Interrogé sur son outil préféré dans le domaine de l’IA, Hinton a admis être un grand utilisateur de ChatGPT, tout en admettant qu’il était préoccupé par les implications de la technologie.
« Dans les mêmes circonstances, je ferais la même chose (ses recherches, ndlr).
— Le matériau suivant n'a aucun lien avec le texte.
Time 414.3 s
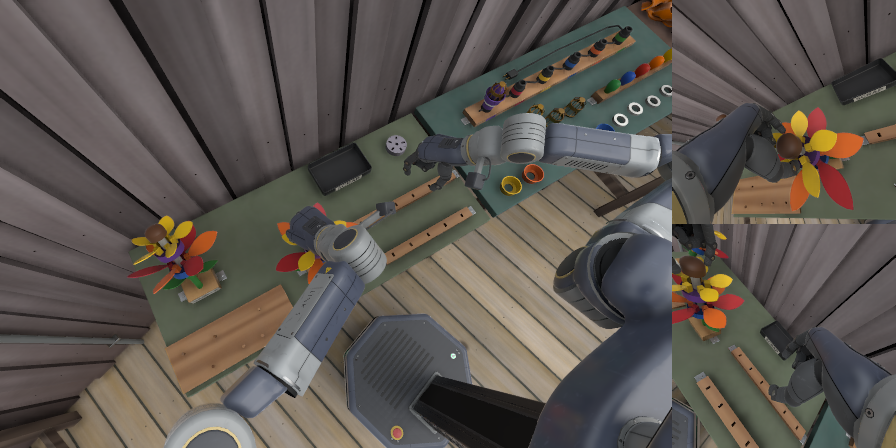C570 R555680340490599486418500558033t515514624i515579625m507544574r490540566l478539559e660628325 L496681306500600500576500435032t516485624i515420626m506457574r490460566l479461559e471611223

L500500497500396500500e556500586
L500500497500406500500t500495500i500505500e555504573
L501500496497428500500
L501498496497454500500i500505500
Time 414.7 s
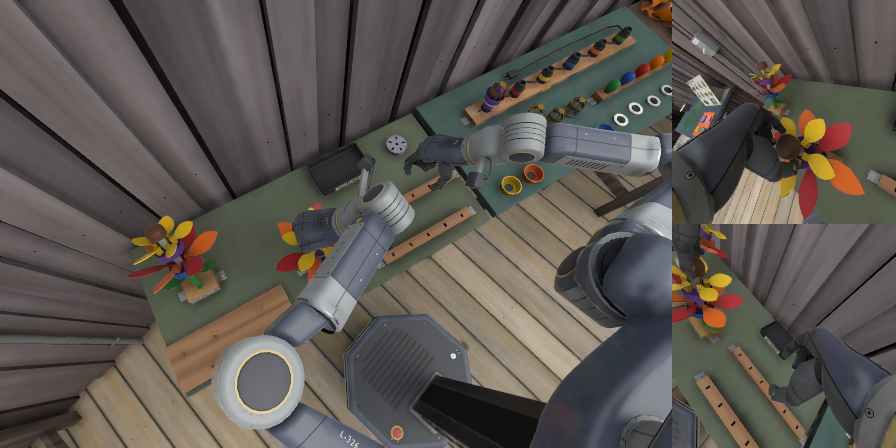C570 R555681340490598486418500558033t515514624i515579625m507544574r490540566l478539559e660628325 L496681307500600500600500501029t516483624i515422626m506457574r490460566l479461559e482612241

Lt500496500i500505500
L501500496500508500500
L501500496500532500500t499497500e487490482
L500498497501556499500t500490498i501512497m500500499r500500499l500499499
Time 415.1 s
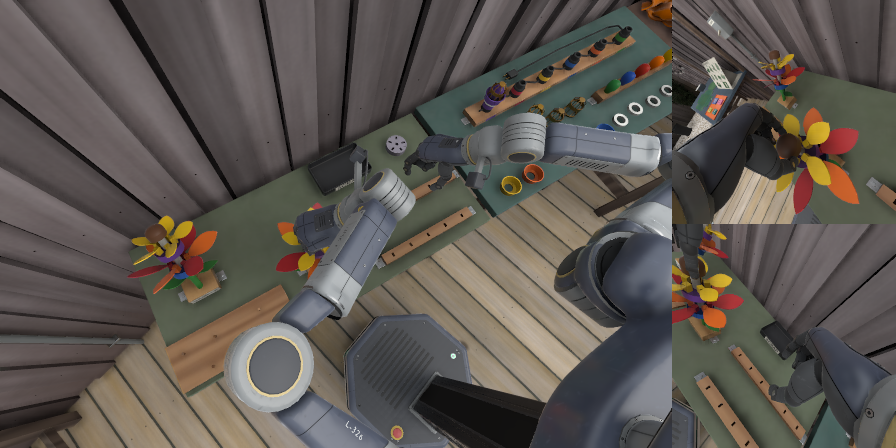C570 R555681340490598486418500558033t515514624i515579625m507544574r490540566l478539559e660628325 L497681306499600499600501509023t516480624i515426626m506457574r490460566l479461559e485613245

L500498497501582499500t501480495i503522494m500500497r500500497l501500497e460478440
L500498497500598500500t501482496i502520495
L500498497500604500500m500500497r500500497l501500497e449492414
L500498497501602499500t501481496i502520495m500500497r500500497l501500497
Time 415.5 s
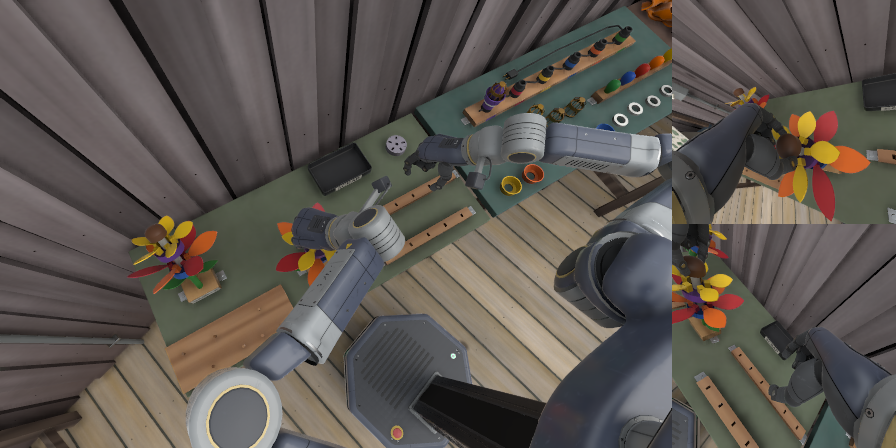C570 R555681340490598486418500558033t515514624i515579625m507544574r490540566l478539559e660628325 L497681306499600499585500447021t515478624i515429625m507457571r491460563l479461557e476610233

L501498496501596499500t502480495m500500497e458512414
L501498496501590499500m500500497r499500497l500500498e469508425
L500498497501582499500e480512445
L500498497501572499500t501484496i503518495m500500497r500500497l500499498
Mais je crains que la conséquence globale de tout cela soit que des systèmes plus intelligents que nous finissent par prendre le contrôle », a ajouté le chercheur.
-« Des outils puissants »-
Quant à M. Hopfield, l’annonce du Nobel lui est parvenue « dans un cottage où il réside en Angleterre », a indiqué l’université de Princeton dans un communiqué.
De retour chez lui après s’être fait vacciner contre la grippe, il a été accueilli par une « pile de courriels » qu’il a décrit comme « stupéfiants » et « réconfortants ».
Grâce à leurs travaux, l’humanité dispose désormais d’un nouvel instrument dans sa boîte à outils, « que nous pouvons choisir d’utiliser à de bonnes fins », a souligné le comité Nobel.
La manière dont ces travaux seront utilisés à l’avenir dépendra « de la manière dont nous, les humains, choisirons d’utiliser ces outils incroyablement puissants, déjà présents dans de nombreux aspects de nos vies ».
Décernés depuis 1901, les prix Nobel récompensent des personnes qui ont œuvré pour « le bien de l’humanité », conformément au souhait de leur créateur, l’inventeur suédois Alfred Nobel.
L’année dernière, le prix Nobel de physique a été décerné à la franco-suédoise Anne L’Huillier, au français Pierre Agostini et à l’austro-hongrois Ferenc Krausz pour leurs recherches sur les flashs lumineux qui ont permis de comprendre les mouvements ultra-rapides des électrons. . dans les atomes et les molécules.
Le prix Nobel de chimie sera décerné mercredi, avant le prix Nobel de littérature jeudi et le prix Nobel de la paix vendredi à Oslo. Le prix Nobel d’économie, décerné pour la première fois en 1969, sera décerné lundi 14 octobre.
Le prix Nobel remporte un chèque de onze millions de couronnes suédoises (plus de 970 000 euros).